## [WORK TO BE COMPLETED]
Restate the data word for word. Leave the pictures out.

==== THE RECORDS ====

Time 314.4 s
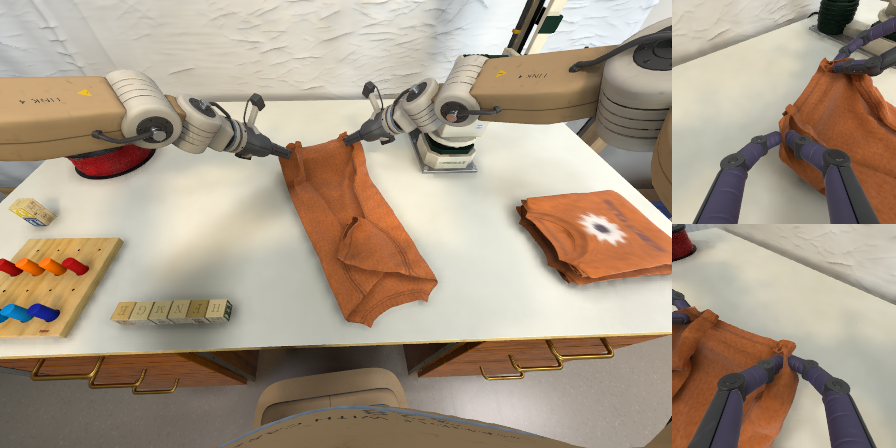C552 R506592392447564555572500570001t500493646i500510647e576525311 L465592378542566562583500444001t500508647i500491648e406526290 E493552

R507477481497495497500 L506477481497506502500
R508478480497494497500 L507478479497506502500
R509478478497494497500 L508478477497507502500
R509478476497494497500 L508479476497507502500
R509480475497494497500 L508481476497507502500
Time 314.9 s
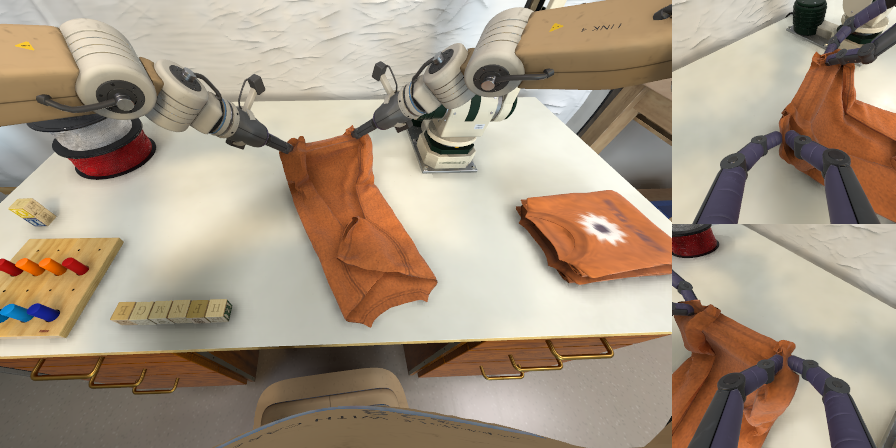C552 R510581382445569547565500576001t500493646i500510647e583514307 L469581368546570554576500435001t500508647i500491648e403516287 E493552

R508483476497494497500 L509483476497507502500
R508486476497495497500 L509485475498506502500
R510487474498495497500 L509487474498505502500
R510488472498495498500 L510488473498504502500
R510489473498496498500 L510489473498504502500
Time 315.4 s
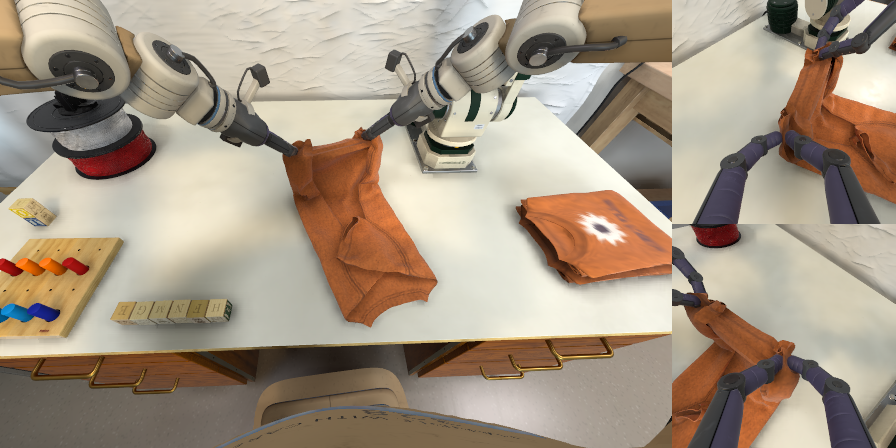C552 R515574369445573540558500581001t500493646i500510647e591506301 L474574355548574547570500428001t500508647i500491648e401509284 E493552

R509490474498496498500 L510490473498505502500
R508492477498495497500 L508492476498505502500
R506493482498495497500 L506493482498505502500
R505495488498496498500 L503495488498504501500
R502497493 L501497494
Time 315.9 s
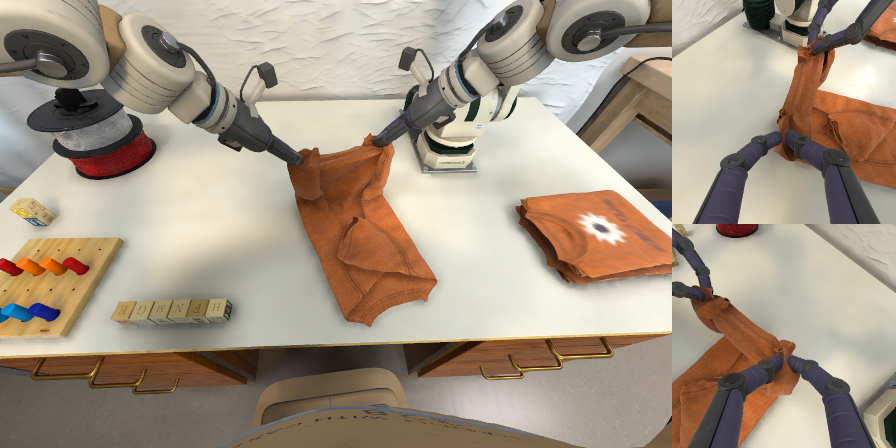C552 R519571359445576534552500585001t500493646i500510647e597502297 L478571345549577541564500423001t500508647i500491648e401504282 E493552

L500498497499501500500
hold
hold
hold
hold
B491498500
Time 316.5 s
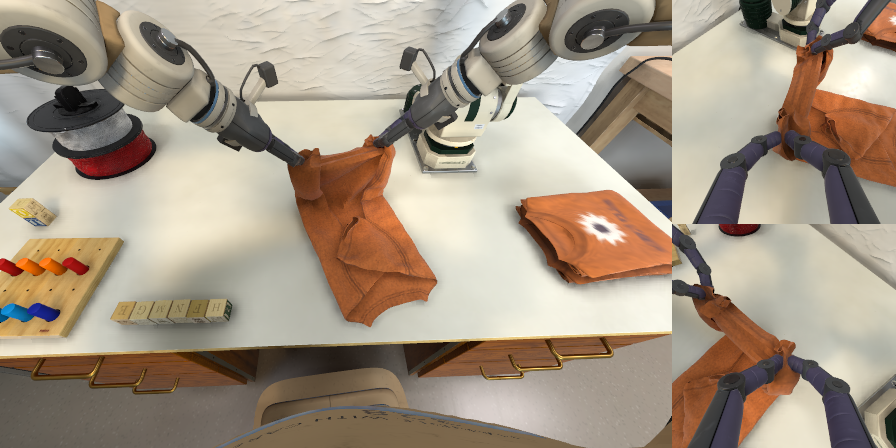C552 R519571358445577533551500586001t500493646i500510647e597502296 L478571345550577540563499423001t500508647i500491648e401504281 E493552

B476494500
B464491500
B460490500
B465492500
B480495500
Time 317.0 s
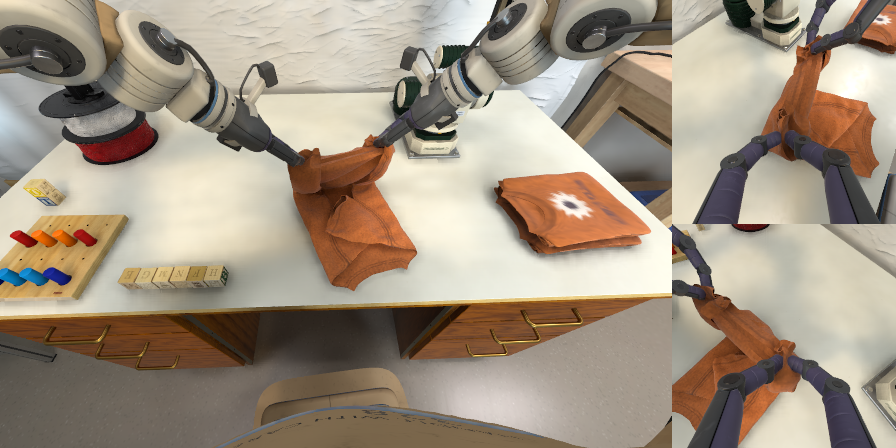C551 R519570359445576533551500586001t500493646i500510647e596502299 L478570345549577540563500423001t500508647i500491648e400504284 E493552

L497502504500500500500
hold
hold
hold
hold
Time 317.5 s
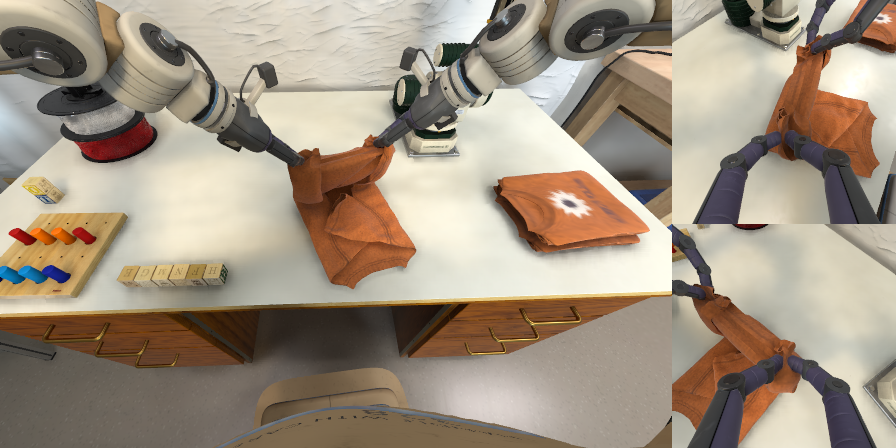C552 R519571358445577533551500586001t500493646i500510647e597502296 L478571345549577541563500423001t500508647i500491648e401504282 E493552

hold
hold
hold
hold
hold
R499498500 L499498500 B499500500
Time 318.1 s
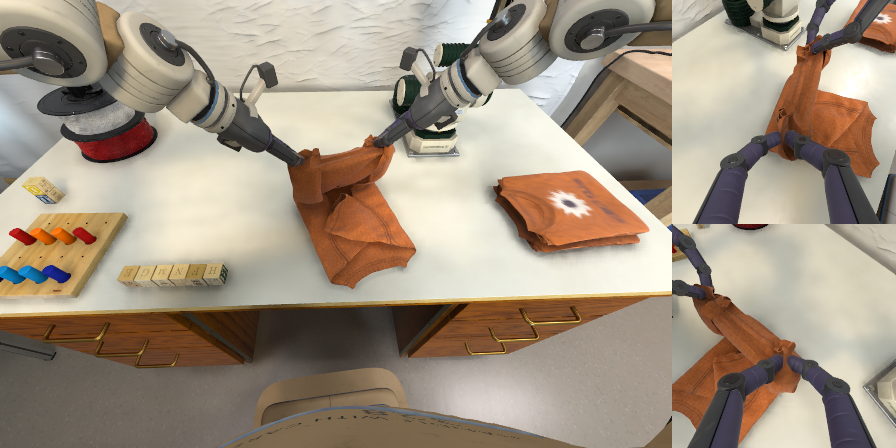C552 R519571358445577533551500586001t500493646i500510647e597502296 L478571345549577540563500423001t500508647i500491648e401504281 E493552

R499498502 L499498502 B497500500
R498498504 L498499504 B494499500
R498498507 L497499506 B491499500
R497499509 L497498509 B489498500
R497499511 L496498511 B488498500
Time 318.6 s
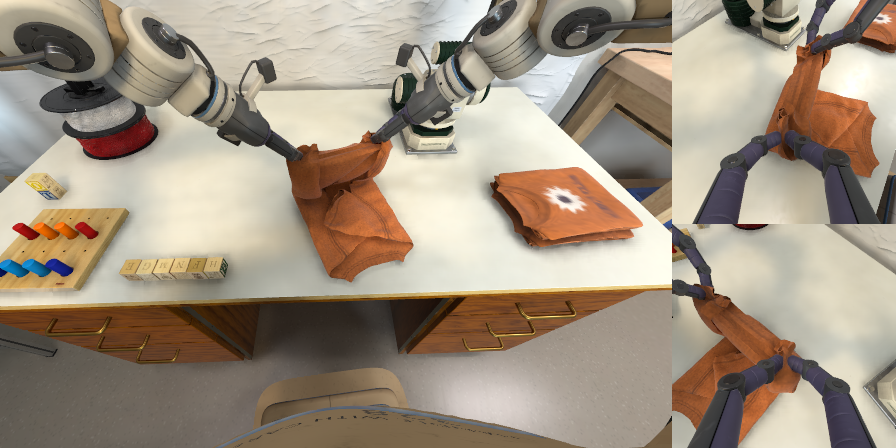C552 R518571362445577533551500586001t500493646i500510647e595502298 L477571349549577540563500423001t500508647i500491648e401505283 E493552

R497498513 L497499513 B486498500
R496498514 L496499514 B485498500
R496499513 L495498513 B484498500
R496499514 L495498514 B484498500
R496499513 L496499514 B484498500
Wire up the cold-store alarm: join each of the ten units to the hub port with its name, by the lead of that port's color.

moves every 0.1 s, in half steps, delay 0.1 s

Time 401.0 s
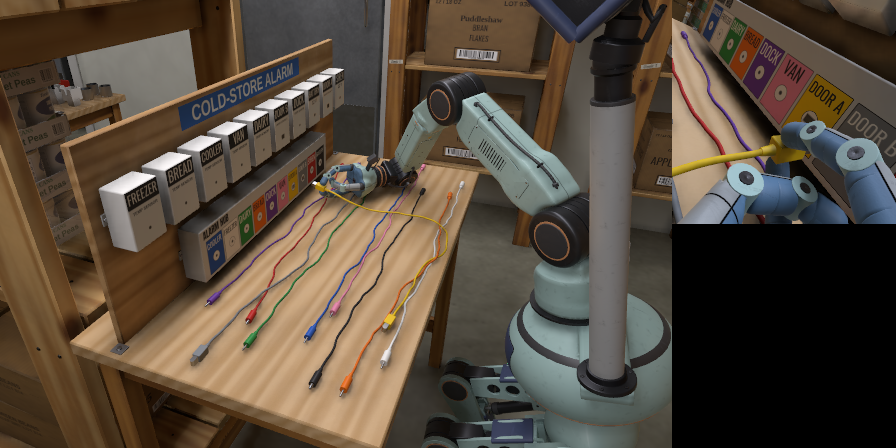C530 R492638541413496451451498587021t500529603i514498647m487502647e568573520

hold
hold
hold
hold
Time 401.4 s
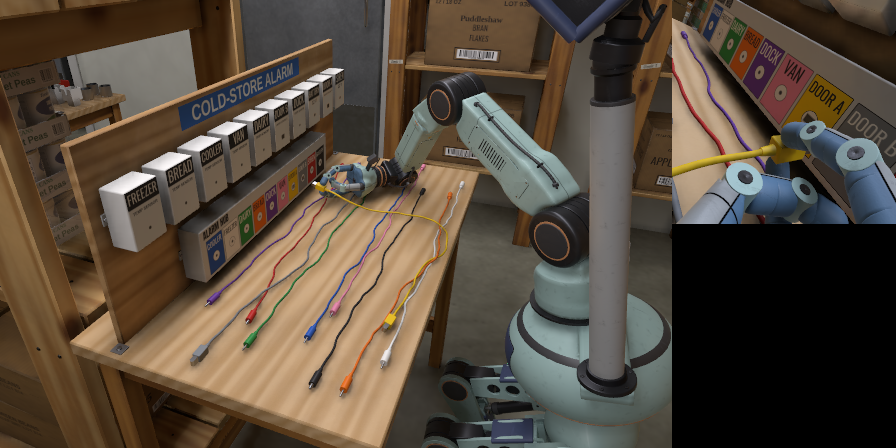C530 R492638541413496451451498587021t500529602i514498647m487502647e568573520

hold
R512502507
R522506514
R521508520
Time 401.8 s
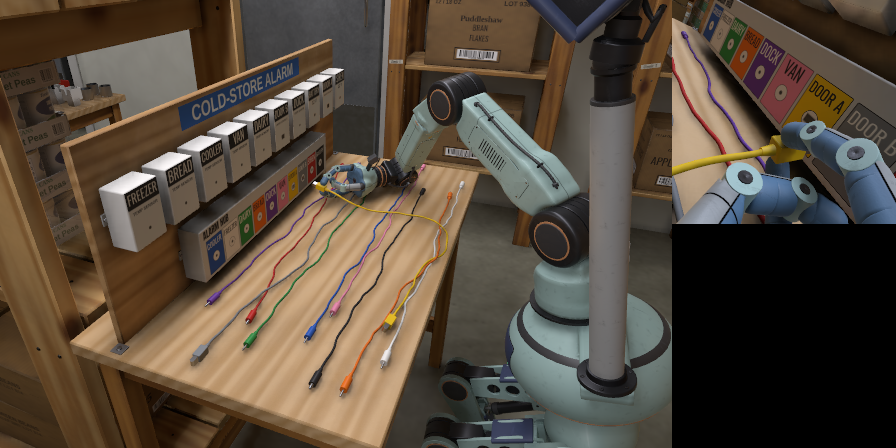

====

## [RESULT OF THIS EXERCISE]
Time 314.4 s
C552 R506592392447564555572500570001t500493646i500510647e576525311 L465592378542566562583500444001t500508647i500491648e406526290 E493552

R507477481497495497500 L506477481497506502500
R508478480497494497500 L507478479497506502500
R509478478497494497500 L508478477497507502500
R509478476497494497500 L508479476497507502500
R509480475497494497500 L508481476497507502500
Time 314.9 s
C552 R510581382445569547565500576001t500493646i500510647e583514307 L469581368546570554576500435001t500508647i500491648e403516287 E493552

R508483476497494497500 L509483476497507502500
R508486476497495497500 L509485475498506502500
R510487474498495497500 L509487474498505502500
R510488472498495498500 L510488473498504502500
R510489473498496498500 L510489473498504502500
Time 315.4 s
C552 R515574369445573540558500581001t500493646i500510647e591506301 L474574355548574547570500428001t500508647i500491648e401509284 E493552

R509490474498496498500 L510490473498505502500
R508492477498495497500 L508492476498505502500
R506493482498495497500 L506493482498505502500
R505495488498496498500 L503495488498504501500
R502497493 L501497494
Time 315.9 s
C552 R519571359445576534552500585001t500493646i500510647e597502297 L478571345549577541564500423001t500508647i500491648e401504282 E493552

L500498497499501500500
hold
hold
hold
hold
B491498500
Time 316.5 s
C552 R519571358445577533551500586001t500493646i500510647e597502296 L478571345550577540563499423001t500508647i500491648e401504281 E493552

B476494500
B464491500
B460490500
B465492500
B480495500
Time 317.0 s
C551 R519570359445576533551500586001t500493646i500510647e596502299 L478570345549577540563500423001t500508647i500491648e400504284 E493552

L497502504500500500500
hold
hold
hold
hold
Time 317.5 s
C552 R519571358445577533551500586001t500493646i500510647e597502296 L478571345549577541563500423001t500508647i500491648e401504282 E493552

hold
hold
hold
hold
hold
R499498500 L499498500 B499500500
Time 318.1 s
C552 R519571358445577533551500586001t500493646i500510647e597502296 L478571345549577540563500423001t500508647i500491648e401504281 E493552

R499498502 L499498502 B497500500
R498498504 L498499504 B494499500
R498498507 L497499506 B491499500
R497499509 L497498509 B489498500
R497499511 L496498511 B488498500
Time 318.6 s
C552 R518571362445577533551500586001t500493646i500510647e595502298 L477571349549577540563500423001t500508647i500491648e401505283 E493552

R497498513 L497499513 B486498500
R496498514 L496499514 B485498500
R496499513 L495498513 B484498500
R496499514 L495498514 B484498500
R496499513 L496499514 B484498500
Wire up the cold-store alarm: join each of the ten units to the hub port with its name, by the lead of that port's color.

moves every 0.1 s, in half steps, delay 0.1 s

Time 401.0 s
C530 R492638541413496451451498587021t500529603i514498647m487502647e568573520

hold
hold
hold
hold
Time 401.4 s
C530 R492638541413496451451498587021t500529602i514498647m487502647e568573520

hold
R512502507
R522506514
R521508520
Time 401.8 s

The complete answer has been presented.